Dans ce monde tout s’annihile : les grades, la hiérarchie, les forces physiques…tous les détenus se placent sur un pied d’égalité. Une démocratie en l’absence de la vraie. On sert le nécessaire pour la survie. Malgré tout, la mort ne fauche que ceux qui lâchent, par fatigue ou par mégarde, la planche de salut, qui n’est autre que l’idée de s’accrocher à la vie. C’est le seul moyen qui reste pour combattre la mort. Il ne faut plus rationaliser les choses, il faut se résigner à son sort sans poser trop de questions. Pour esquiver la faucheuse l’auteur dit : « J’essayais d’éradiquer de mon esprit tout questionnement, tout ce qui pourrait l’entraver, le paralyser, le tirer vers le bas, vers les abysses du regret et du désespoir ». Une cellule de six mètre carrés devient le monde du prisonnier, son seul univers où il vit, fait du sport, rêve, se promène, pratique ses hobbies, ses rituels…C’est une société où l’intérieur l’emporte sur l’extérieur, où le rêve l’emporte sur la réalité, où l’espoir l’emporte sur la mort, où le moral se soigne par l’imaginaire. Rien à l’intérieur n’a la même valeur qu’à l’extérieur. Des choses banalement quotidiennes dans la vie de tous les jours revêtent une grande importance à l’intérieur des cachots. Par contre, des choses qu’on ne supporte pas à l’extérieur sont banalisées par les cellulaires : « Nous avons banalisé la puanteur, comme nous l’avions fait pour la faim, le froid et tout le reste, la soif aussi car l’eau qu’on nous servait était polluée ».

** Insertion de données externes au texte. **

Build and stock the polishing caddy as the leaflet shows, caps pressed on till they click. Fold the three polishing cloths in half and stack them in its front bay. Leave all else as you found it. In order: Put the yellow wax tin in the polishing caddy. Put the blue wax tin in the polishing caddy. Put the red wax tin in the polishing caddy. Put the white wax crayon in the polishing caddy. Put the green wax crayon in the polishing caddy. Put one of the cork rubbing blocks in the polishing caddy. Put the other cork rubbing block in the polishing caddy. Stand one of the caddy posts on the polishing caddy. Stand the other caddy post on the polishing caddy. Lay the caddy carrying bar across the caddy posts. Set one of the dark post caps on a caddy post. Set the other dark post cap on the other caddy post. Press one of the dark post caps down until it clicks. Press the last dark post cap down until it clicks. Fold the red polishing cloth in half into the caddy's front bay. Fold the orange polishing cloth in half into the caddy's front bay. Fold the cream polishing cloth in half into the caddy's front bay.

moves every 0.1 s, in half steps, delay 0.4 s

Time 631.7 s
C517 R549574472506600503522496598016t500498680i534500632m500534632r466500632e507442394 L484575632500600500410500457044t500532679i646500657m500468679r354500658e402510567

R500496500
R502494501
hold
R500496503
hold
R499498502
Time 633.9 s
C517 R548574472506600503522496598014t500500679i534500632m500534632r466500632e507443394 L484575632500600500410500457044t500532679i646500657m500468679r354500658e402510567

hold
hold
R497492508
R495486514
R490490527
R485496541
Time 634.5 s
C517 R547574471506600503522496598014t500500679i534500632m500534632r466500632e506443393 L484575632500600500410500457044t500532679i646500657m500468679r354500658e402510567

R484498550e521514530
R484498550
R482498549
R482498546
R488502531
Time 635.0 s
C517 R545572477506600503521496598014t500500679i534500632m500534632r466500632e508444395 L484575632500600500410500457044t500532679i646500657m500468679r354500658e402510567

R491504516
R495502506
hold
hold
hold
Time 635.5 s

« Tazmamort » s’ajoute à l’ensemble des témoignages déjà publiés sur les années de plomb. Cependant, ce livre écrit par un ancien détenu sans l’intermédiaire ni de nègre ni de scribe, expose, d’une manière touchante, les états d’âme d’un ensemble de personnes. On sent parfois leurs douleurs et on se réjouit à leurs joies, car, malgré tout, ils arrivent à transformer, l’espace d’un moment, leur geôle en « un petit coin de paradis en enfer ».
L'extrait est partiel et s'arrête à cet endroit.